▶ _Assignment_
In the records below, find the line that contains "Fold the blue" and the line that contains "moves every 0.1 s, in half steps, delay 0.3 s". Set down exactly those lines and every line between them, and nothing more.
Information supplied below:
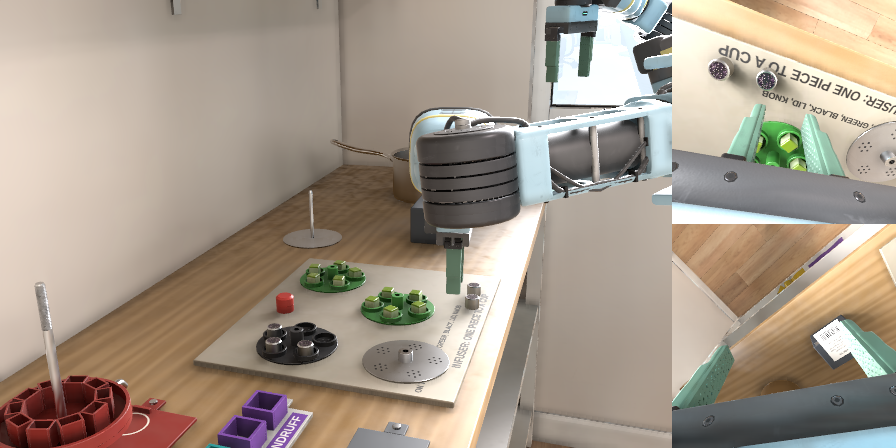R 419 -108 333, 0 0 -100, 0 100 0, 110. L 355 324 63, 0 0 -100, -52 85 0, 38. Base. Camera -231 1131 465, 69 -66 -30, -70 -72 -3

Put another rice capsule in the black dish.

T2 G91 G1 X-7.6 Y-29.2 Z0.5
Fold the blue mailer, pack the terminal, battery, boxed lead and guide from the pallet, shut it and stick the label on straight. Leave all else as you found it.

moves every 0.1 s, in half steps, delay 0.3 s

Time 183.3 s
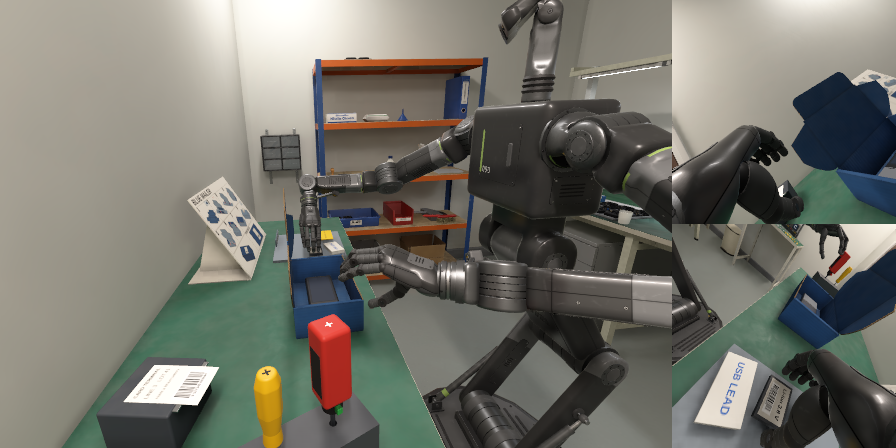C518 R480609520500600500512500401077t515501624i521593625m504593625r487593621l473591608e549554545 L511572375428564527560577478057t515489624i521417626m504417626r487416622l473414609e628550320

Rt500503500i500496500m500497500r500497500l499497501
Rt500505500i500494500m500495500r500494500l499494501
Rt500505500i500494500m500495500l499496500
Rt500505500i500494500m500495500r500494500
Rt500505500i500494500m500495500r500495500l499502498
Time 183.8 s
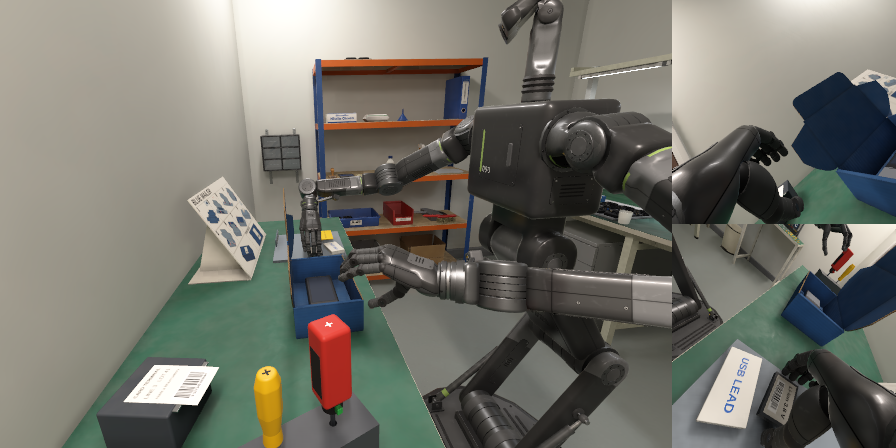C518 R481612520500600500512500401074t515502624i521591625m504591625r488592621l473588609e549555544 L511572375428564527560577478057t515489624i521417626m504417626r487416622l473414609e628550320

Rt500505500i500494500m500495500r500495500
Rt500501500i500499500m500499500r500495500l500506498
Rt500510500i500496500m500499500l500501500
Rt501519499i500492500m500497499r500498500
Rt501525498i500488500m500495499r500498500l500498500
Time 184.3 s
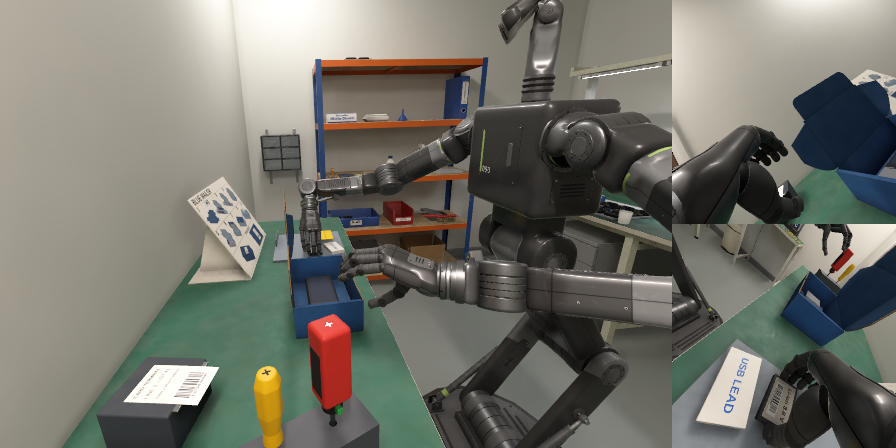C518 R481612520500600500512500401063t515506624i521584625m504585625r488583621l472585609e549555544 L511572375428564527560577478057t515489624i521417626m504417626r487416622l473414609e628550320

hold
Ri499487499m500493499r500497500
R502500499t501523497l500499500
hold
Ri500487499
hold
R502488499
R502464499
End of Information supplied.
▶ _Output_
Fold the blue mailer, pack the terminal, battery, boxed lead and guide from the pallet, shut it and stick the label on straight. Leave all else as you found it.

moves every 0.1 s, in half steps, delay 0.3 s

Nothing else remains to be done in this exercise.